Imagine for a moment that you’re having an issue with a product or service and need to contact the company’s support team. You visit their website, navigate to their contact page, and find a list of social messaging apps (including WhatsApp, Facebook Messenger, and WeChat) alongside their phone number.

Do you face the phone tree and hold music—or do you fire up your messaging app of choice?

If you choose the second option, you’re the face of a trend that’s growing rapidly. With 45% of customers now predicting that digital channels will be their primary way of contacting brands in the future, it’s clear that social messaging is the future of customer care.

That makes it a critical part of your social media strategy moving forward.

This massive migration to digital channels also means your customers’ expectations have changed dramatically. Are you ready to meet them? And more importantly, do you know how to measure what “good” looks like in the age of the digital customer?

Today, consumers expect speed, convenience, and personalization from your brand, especially when it comes to customer service and engagement. To keep them happy, it’s vital that you align your goals—and the way that you track your performance against them—with these new benchmarks.

Manage every customer inquiry on a single platform with Sparkcentral. Never miss a message, improve customer satisfaction, and save time. See it in action.

How to set social messaging goals and KPIs

There are countless key performance indicators (KPIs) to measure the success of your social media programs.

Social messaging KPIs are different. Conversations on messaging channels are often service-related, so these KPIs are generally aligned with the metrics used by customer service teams in a contact center.

When setting social messaging KPIs, our advice is to keep it simple.
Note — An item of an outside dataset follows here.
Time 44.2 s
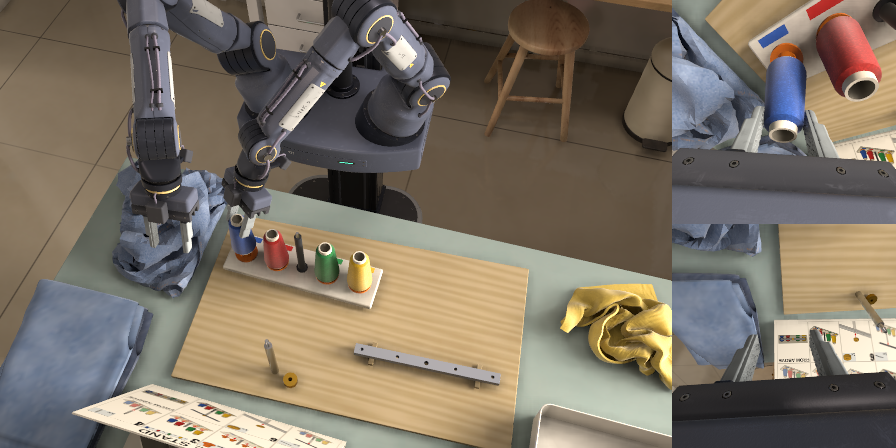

Focus on the four universal social messaging goals, identify the most relevant KPIs to track those goals, then adapt, experiment, and repeat as you refine and optimize your strategy.

1. Fast response time and always-on service

Fast response times and always-on service are now table stakes when it comes to customer care. Unfortunately, the default method of providing customer service by phone often means long waits and limited hours.

That’s where call deflection comes in.

Call deflection is a technique used to transfer an incoming call to an alternate channel, such as messaging. It offers your customers a way out of the traditional hold queue, giving them the option to switch from phone service to messaging service. It’s a quick way to help more customers connect with your team via the channels they prefer.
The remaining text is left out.